Germany and Poland’s new defence agreement marks a practical step in European military cooperation at a moment when NATO’s eastern flank is no longer a peripheral concern but one of the alliance’s central planning problems.
According to Associated Press, Berlin and Warsaw were set to sign the agreement on Wednesday, with the pact covering Baltic Sea security, military mobility, infrastructure, cyber defence and new technologies. The agreement comes as Russia’s war against Ukraine continues to reshape European defence priorities and as uncertainty over long-term US military engagement places more pressure on Europe’s own capabilities.
The significance of the agreement is not that Germany and Poland have suddenly discovered common interests. It is that their practical military interdependence is becoming harder to avoid. Germany is rebuilding the Bundeswehr after decades of underinvestment. Poland is spending heavily, expanding its armed forces and serving as a major logistics hub for support to Ukraine. Together, they sit on the route through which much of Europe’s defence of the Baltic region would have to move.
For years, European security debates were still often structured around a western core and an eastern flank. That language is becoming less useful. Poland is no longer simply a frontline state seeking reassurance from larger allies. It is becoming one of the countries that larger allies must work with if NATO’s regional defence plans are to function.
Poland’s geography explains part of that shift. It borders Ukraine, Belarus and Russia’s Kaliningrad exclave, and it sits between Germany and the Baltic states. Its territory is essential for military mobility, reinforcement routes, logistics, air defence and support to Ukraine. If NATO ever had to defend the Baltic region under wartime conditions, Germany’s role would be substantial, but German forces and supplies would still depend heavily on movement through or alongside Poland.
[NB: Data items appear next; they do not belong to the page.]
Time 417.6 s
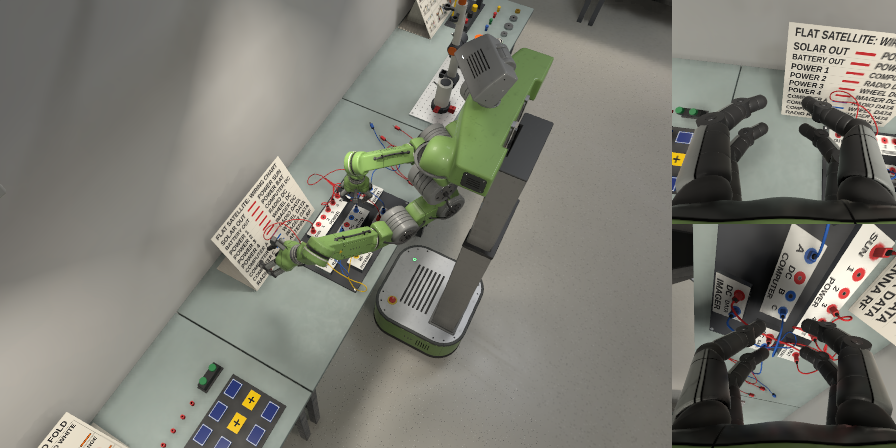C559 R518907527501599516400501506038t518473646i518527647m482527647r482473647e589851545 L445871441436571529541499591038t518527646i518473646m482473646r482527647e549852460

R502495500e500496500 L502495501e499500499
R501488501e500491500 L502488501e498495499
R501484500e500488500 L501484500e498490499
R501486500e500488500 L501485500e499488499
That is why the agreement’s focus on military mobility and infrastructure is strategically important. These are not secondary technical issues. In a crisis, the ability to move heavy forces, ammunition, fuel, engineering units and air-defence systems across borders could matter as much as headline troop numbers.
The Baltic Sea has also become a more contested operational space. Russia’s position in Kaliningrad, sabotage concerns, undersea infrastructure risks, and the accession of Finland and Sweden to NATO have all changed the region’s military geography. Most Baltic Sea coastal states are now NATO members, but that does not make the region simple to defend.
Germany has a major naval and logistical role in the Baltic, while Poland’s ports, coastline and land routes are increasingly important to alliance planning. Cooperation between the two countries can therefore strengthen both maritime awareness and the land-sea link that would be essential in any Baltic crisis.
The agreement’s inclusion of cyber defence and new technologies also reflects lessons from Ukraine. Modern deterrence is not only about tanks and brigades. It is about resilient networks, protected infrastructure, rapid warning, drone and counter-drone systems, and the ability to sustain communications under attack.
Defence Matters has recently examined how rear areas can no longer be treated as safe assumptions. The German-Polish agreement fits that wider pattern. Roads, railways, ports, cyber networks and energy systems are now part of the battlefield architecture, even before a shot is fired.
The pact also shows the limits of German-Polish reconciliation in defence policy. AP reported that the agreement is expected to be inter-ministerial and practical, rather than a broader political treaty comparable to the bilateral defence arrangements Germany and Poland have each signed with France or the United Kingdom.
That difference matters. Historical wounds remain politically sensitive in Poland, where the memory of Germany’s Second World War occupation and disputes over reparations continue to shape domestic politics. A formal political defence treaty with Germany would be much harder to sell inside Poland, especially to conservative and nationalist audiences.
Yet the practical relationship is moving forward because the strategic pressure is too strong to ignore. Russia’s war has made older political taboos less useful as guides to military planning. Berlin and Warsaw may not be ready for an expansive political defence treaty, but their armed forces, infrastructure planners and cyber agencies need deeper cooperation now.
The agreement also places responsibility on Germany. Berlin has declared ambitions to build the strongest conventional army in Europe and to become a central pillar of European defence. Those ambitions will be judged partly by how effectively Germany works with eastern allies, not only by how much money it spends.
For Poland, the test is different. Warsaw wants recognition as a central security actor, but it must also convert defence spending into interoperable capability, infrastructure and regional leadership. The German-Polish agreement offers a way to do that through practical projects rather than political declarations.
The deeper message is that Europe’s defence map is changing. The centre of gravity is moving toward the countries closest to Russia’s military pressure, but those countries still need western industrial capacity, logistics, command structures and political backing.
A Germany-Poland defence partnership cannot solve Europe’s security problems by itself. But it can help close one of the most important gaps in NATO’s regional posture: the connection between western European military mass and eastern European operational urgency.
If the agreement delivers on mobility, Baltic Sea protection, cyber defence and infrastructure, it will be more than a diplomatic gesture. It will be a sign that European defence is becoming less rhetorical and more geographic: built around the routes, ports, networks and states that would matter first in a crisis.